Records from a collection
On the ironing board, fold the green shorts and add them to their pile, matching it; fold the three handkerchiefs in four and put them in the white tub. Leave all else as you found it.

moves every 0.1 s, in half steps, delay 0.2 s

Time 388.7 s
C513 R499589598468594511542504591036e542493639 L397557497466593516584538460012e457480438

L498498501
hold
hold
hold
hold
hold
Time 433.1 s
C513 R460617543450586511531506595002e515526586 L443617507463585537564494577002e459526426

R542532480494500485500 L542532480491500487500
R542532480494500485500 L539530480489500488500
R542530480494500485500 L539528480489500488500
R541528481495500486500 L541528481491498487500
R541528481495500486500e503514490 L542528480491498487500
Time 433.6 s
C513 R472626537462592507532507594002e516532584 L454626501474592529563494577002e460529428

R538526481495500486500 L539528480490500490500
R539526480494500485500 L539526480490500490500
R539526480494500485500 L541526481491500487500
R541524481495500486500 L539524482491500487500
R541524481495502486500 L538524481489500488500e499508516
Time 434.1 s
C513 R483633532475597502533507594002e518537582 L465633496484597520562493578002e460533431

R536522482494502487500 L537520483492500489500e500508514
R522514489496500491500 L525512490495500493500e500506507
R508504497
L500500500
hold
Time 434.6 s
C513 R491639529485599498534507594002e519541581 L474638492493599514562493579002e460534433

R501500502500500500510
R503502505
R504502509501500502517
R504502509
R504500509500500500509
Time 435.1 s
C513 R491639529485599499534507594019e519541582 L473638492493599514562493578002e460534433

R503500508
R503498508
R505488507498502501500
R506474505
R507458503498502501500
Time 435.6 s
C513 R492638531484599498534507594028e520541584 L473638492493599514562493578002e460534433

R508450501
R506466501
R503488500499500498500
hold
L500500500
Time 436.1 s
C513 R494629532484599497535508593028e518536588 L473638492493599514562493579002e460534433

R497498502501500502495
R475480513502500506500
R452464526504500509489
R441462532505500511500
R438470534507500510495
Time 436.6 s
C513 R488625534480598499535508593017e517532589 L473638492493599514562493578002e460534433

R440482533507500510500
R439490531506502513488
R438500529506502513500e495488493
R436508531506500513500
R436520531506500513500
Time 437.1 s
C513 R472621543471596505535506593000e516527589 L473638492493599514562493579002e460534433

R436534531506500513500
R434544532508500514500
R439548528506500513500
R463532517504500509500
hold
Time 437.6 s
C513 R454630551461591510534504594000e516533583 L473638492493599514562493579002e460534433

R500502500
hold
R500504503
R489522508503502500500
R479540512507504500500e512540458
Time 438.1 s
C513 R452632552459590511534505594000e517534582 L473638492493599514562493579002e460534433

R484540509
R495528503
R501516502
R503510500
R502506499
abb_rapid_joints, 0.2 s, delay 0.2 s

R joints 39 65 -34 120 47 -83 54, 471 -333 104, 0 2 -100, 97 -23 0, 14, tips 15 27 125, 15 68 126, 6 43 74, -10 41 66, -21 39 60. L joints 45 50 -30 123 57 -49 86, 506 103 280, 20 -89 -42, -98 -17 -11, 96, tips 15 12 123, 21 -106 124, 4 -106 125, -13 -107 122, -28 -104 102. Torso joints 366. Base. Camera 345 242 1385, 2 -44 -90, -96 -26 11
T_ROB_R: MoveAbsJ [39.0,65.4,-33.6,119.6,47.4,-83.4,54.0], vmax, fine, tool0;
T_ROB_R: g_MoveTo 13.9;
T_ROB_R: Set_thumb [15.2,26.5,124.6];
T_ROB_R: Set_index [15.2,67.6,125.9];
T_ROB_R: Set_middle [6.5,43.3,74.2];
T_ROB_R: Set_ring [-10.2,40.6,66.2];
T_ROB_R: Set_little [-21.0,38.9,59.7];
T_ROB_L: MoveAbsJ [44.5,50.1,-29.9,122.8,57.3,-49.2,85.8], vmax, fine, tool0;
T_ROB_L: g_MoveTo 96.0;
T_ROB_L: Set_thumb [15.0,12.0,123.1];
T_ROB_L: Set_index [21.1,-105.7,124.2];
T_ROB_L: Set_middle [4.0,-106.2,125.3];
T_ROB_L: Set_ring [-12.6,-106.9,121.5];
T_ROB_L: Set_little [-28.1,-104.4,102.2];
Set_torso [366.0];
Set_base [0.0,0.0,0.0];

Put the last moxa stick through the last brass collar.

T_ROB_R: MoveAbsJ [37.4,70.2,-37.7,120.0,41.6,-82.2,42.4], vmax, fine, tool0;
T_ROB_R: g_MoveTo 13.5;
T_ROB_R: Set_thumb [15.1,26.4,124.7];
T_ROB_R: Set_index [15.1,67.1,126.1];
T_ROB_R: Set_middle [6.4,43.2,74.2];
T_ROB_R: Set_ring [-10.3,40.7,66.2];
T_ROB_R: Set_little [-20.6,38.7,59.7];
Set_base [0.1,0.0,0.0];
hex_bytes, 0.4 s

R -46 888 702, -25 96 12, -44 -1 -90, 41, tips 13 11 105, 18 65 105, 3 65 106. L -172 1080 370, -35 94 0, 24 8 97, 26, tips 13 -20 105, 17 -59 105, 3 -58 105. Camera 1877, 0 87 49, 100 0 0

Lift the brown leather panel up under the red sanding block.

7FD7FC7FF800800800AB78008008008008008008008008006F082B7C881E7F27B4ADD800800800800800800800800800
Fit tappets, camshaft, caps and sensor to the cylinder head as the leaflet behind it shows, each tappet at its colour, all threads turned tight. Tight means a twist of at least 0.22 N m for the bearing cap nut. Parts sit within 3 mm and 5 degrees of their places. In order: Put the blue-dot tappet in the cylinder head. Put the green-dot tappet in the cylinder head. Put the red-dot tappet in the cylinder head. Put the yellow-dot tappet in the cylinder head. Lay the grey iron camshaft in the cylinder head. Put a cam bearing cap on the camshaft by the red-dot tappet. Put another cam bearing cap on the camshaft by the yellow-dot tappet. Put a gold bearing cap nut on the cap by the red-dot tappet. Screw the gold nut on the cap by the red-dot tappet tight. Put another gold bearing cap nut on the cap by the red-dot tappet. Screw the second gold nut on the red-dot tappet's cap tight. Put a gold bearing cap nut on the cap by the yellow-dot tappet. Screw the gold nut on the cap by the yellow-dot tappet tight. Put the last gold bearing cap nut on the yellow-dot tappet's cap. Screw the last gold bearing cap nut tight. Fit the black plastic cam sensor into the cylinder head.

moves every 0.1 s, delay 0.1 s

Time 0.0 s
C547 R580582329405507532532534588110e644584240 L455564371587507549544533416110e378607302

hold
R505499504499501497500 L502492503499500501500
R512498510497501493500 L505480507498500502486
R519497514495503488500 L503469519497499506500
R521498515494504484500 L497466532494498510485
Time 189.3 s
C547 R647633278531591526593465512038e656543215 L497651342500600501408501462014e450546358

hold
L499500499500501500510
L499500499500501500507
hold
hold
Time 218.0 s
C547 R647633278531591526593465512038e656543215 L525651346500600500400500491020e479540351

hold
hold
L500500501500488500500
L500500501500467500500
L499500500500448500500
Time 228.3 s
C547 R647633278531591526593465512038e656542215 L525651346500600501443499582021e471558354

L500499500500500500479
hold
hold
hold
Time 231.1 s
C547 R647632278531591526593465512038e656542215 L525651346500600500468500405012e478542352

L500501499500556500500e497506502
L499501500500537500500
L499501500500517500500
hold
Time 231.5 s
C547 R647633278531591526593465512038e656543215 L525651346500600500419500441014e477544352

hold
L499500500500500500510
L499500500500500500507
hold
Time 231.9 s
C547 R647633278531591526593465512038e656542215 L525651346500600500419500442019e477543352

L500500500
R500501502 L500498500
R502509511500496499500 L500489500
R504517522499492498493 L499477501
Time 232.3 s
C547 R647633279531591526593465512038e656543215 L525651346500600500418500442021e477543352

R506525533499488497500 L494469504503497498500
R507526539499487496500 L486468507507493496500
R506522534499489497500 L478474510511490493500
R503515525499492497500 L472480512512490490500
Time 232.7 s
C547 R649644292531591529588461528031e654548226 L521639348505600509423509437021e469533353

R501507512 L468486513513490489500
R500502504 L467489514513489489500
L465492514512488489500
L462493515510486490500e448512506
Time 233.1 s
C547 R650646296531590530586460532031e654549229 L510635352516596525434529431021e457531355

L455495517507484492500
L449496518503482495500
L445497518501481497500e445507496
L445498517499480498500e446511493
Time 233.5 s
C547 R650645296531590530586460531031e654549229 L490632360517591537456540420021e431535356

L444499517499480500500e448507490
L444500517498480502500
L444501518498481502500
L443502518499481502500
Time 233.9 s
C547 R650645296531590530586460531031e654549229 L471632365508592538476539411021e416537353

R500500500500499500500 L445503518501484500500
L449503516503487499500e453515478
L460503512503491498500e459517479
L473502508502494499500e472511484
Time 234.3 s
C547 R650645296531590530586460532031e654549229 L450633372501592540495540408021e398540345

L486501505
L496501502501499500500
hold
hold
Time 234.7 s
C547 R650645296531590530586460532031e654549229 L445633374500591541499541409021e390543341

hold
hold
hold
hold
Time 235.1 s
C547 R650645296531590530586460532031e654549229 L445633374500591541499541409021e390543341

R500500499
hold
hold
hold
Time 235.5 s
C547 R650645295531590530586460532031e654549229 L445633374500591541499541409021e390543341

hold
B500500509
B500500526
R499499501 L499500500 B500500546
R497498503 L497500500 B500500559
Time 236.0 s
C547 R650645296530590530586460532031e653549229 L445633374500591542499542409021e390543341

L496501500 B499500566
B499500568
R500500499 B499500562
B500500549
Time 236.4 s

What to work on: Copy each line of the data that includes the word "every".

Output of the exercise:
moves every 0.1 s, in half steps, delay 0.2 s
moves every 0.1 s, delay 0.1 s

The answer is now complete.